When the time came for Lucy to go home, my sister Nancy came, but she told me so many heart-rending stories of mothers buried with their babies that I wanted to clap my hands over my ears. I sagged with relief when Jesse came home, and Nancy said good-bye. Jesse’s eyes twinkled when he steered her to the door.

He returned and sat on our bed. “The trip was a success. Frank and I made enough money to tide us over for quite a while.”

My feeble state kept me from asking how he’d made the money, and then I realized the answer might not be one I wanted to hear, anyway. I clung to the notion that at least if he’d found success, he’d stay closer to home, and I’d have time to convince him not to leave again.

Jesse settled in the chair by my bed and pulled something from his pocket. “This is for you, Zee, for being the mother of my first child.”

It was a lovely black onyx brooch with a woman’s profile carved in white shell. I ran my fingers over it. The carving was so delicate, I could barely feel the artist’s marks.

“How beautiful. Thank you.”

“I bought a new horse for myself. Another long-legged bay, a real beauty. The man who bred her said she’s the fastest horse in the state. This spring, I’ll set her up in a race or two and see how many she can win. Yes, I do believe this is going to be a time we’ll long remember.”

Yet as the weeks passed, my strength did not return. Despite my happiness at the thought of a baby and Jesse’s obvious pleasure over the idea of fatherhood, I couldn’t leave my bed. Even by January, I still lay weak and listless. Jesse hired a girl to stay with me, as he and Frank had begun to go out in the evenings. When I questioned him over what they were doing, he paced the room.

“It’s nothing, Zee. Nothing to worry about. More of our old friends have moved here, and we like to talk over old times, that’s all.”

I heard him and Frank speak of Cole and Bob Younger, Clell Miller, and Bob Stiles.
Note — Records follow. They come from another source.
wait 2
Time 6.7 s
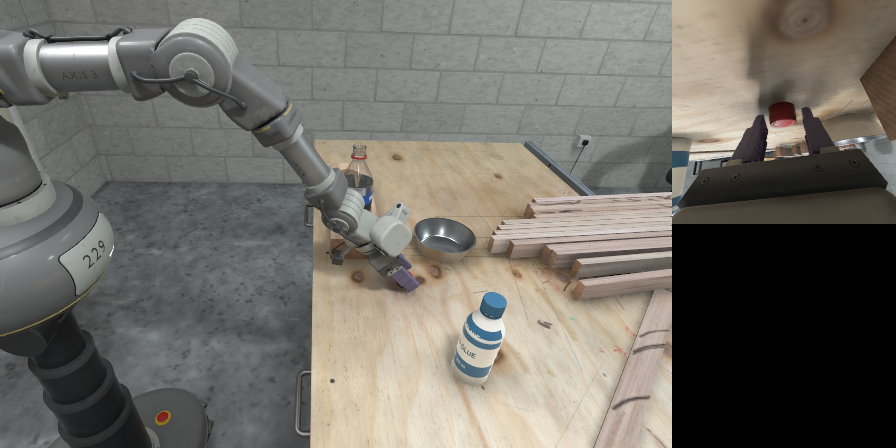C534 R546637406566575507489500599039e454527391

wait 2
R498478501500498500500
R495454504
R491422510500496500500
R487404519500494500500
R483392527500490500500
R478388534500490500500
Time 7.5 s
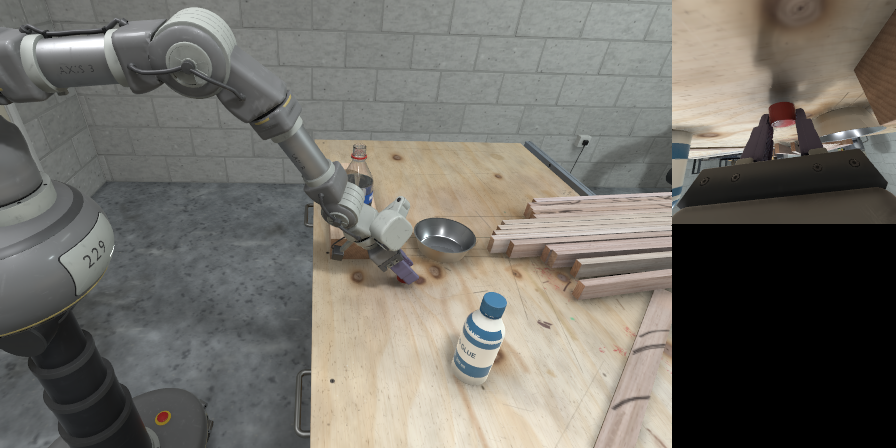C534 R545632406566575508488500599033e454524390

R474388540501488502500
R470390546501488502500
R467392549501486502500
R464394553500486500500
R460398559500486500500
My heart twisted. Nothing good would come of such associations. I wanted Jesse to stay away from them, but he made light of my fears, bringing on another wave of nausea. Even a sip of water made me feel ill.

Fear puckered his brow, when Jesse announced he would send me to his mother’s farm. “Reuben’s a doctor, even if he’s slower than he used to be, and Ma knows everything about having babies. If they can’t help you, I don’t know who can.”
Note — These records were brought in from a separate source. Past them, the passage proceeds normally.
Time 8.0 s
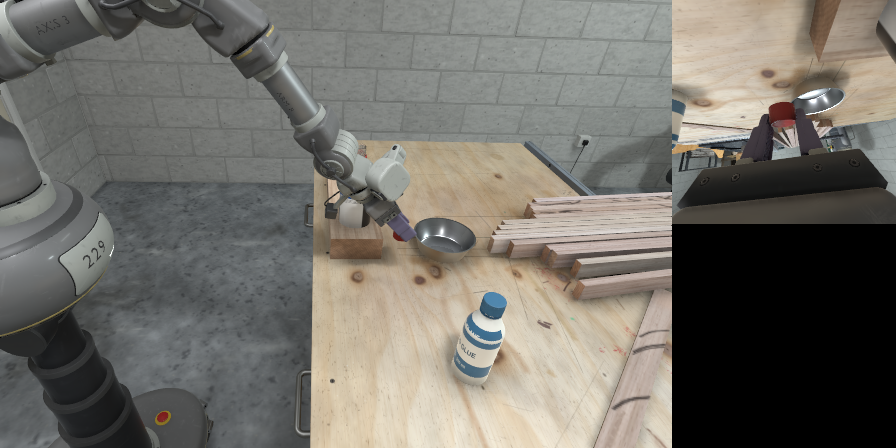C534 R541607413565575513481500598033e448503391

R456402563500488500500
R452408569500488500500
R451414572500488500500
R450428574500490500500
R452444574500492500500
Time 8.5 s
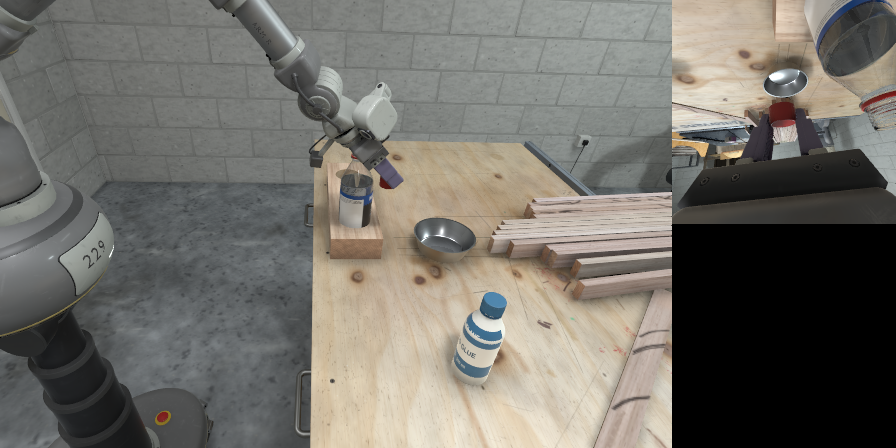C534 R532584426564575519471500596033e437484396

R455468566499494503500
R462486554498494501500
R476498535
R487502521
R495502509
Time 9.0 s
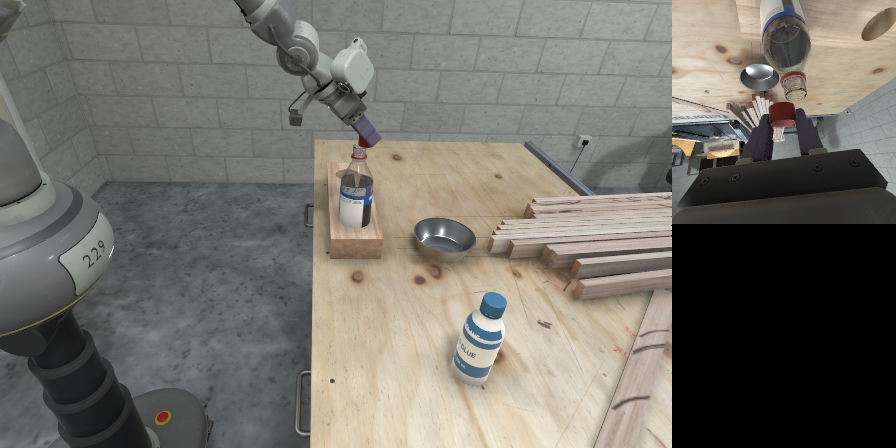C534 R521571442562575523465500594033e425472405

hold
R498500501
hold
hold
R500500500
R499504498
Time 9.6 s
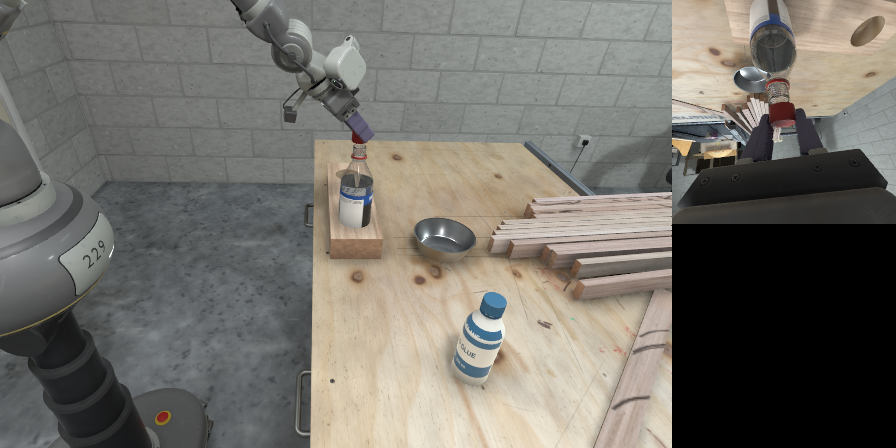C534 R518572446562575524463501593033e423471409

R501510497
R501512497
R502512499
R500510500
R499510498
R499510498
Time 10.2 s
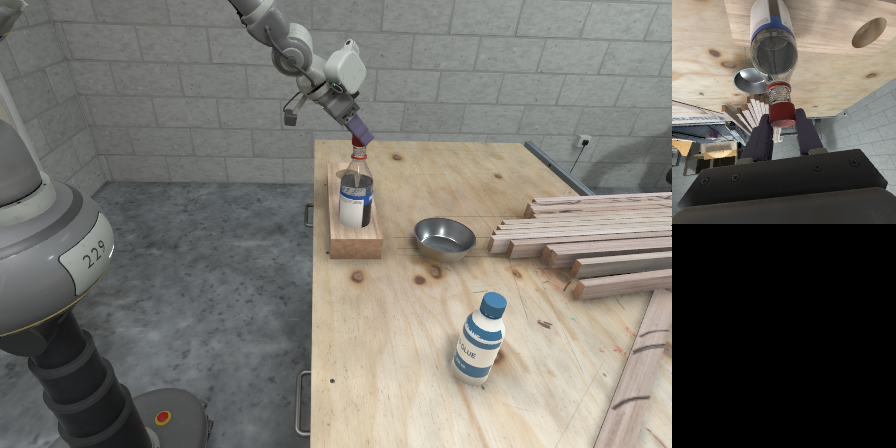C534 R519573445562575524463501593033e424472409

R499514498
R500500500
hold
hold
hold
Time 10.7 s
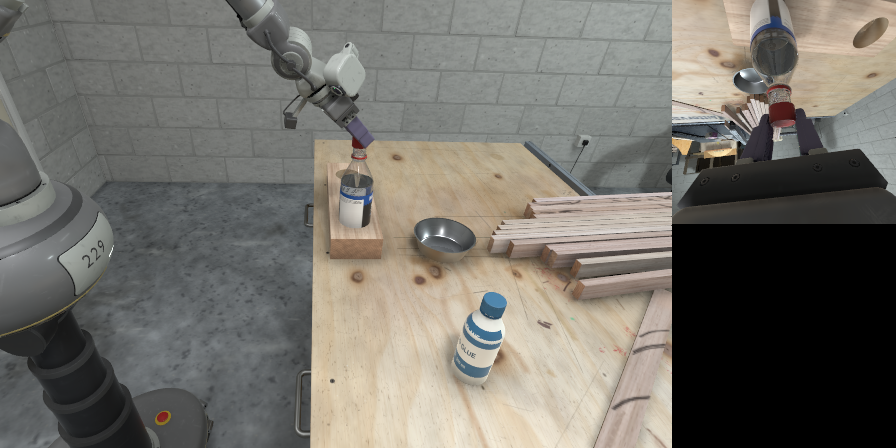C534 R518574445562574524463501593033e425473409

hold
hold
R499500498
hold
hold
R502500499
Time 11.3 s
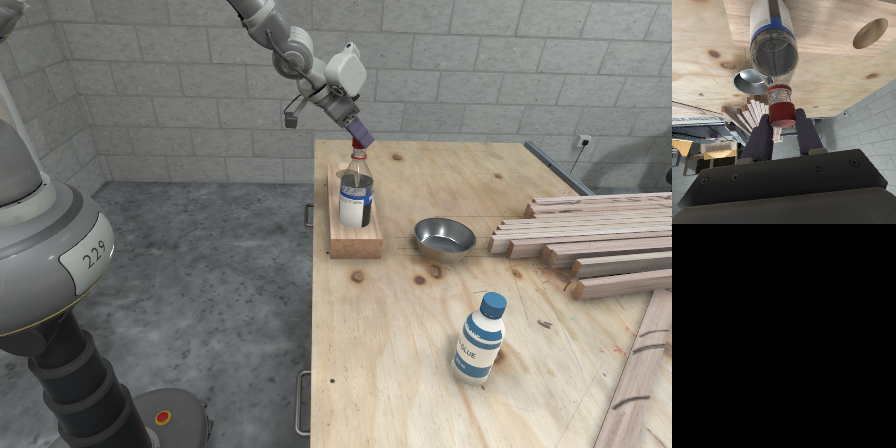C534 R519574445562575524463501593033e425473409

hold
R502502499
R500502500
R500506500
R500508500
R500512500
I nodded miserably and drew a breath to speak. “I’ve been trying to focus on the time when my confinement is over. Perhaps we could take the baby and go back to Galveston. Ever since you showed me the ocean, I haven’t been able to forget it. Living near such beauty might be a source of happiness for us.”

Jesse shrugged noncommittally. “Zee, you know very well the Radicals and Northerners have made it impossible for me to make a living in any normal way. Everyone’s out to get Jesse James. I don’t plan to dangle from a rope or go to jail either. I want more for us. Maybe one day we can get together enough money to have our own farm or raise the best horses around. But a plan like that won’t be easy. We’ve got a baby coming, and now isn’t the time.” He pulled out my valise. “I’m sending you to Kearney until you get well.” His lips pressed together in a tight line that brooked no further discussion, even if I’d been strong enough to consider it.
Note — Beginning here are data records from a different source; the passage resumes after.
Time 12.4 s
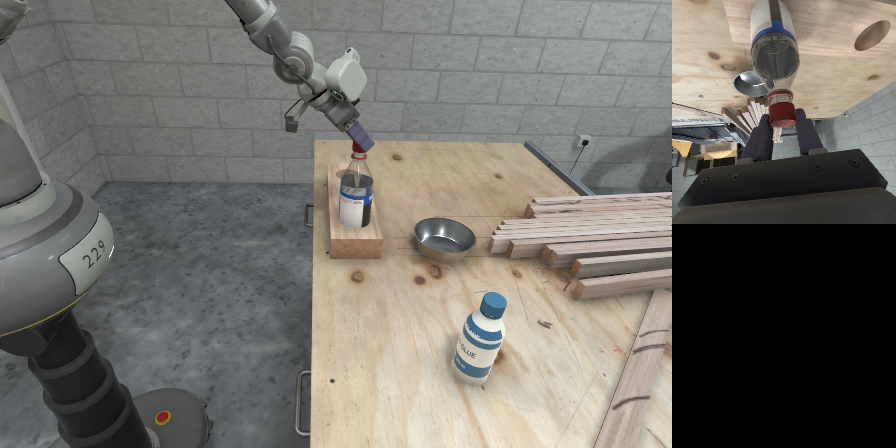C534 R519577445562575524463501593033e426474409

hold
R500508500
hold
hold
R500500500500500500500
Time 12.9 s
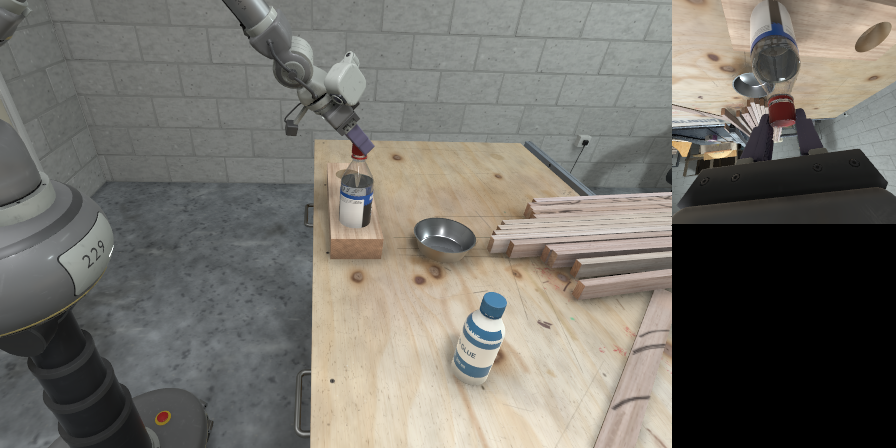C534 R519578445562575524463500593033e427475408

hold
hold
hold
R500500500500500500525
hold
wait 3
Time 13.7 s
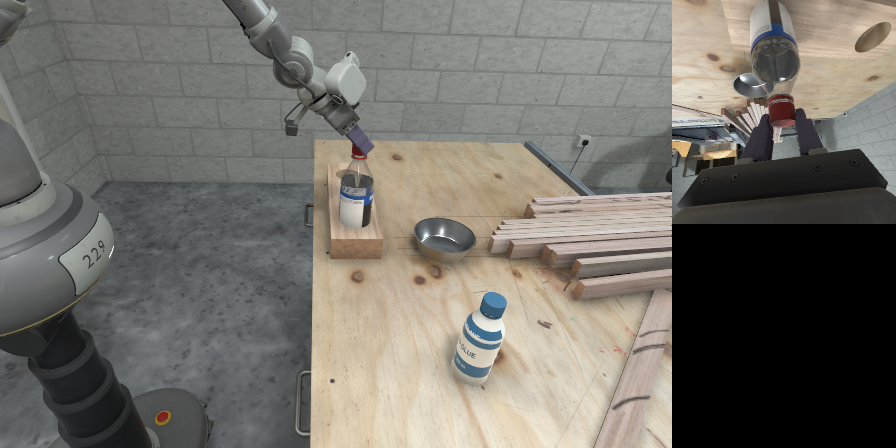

Jesse shoved my clothes into the valise and helped me dress. He drove me to the train depot and held my arm solicitously as I went up the steps leading to the train.

Then he kissed my cheek and whispered to me. “Along with your clothes, I packed money and a pistol, just in case. I hope you don’t find all your pretties in too much of a muddle.”

I nodded. “Thank you.”

To keep from tripping, I gathered up the skirt of a new yellow dress he’d bought me. I’d become so thin that none of my other clothes fit properly. I had no need for the flowing garments to accommodate the usual state of a woman with child. To calm my increasing dread, I tried to narrow my focus on Dr. Schuster’s advice and calm the fears swirling through my mind.

When the train arrived in Kearney, a porter took my elbow and helped me to the depot platform. Reuben waited on a bench, with a rolled-up newspaper on his lap. When he saw me, his eyes widened in alarm. He picked up my bag and put a comforting arm around my waist. “Come along now, my dear. Let me take you home to Zerelda.”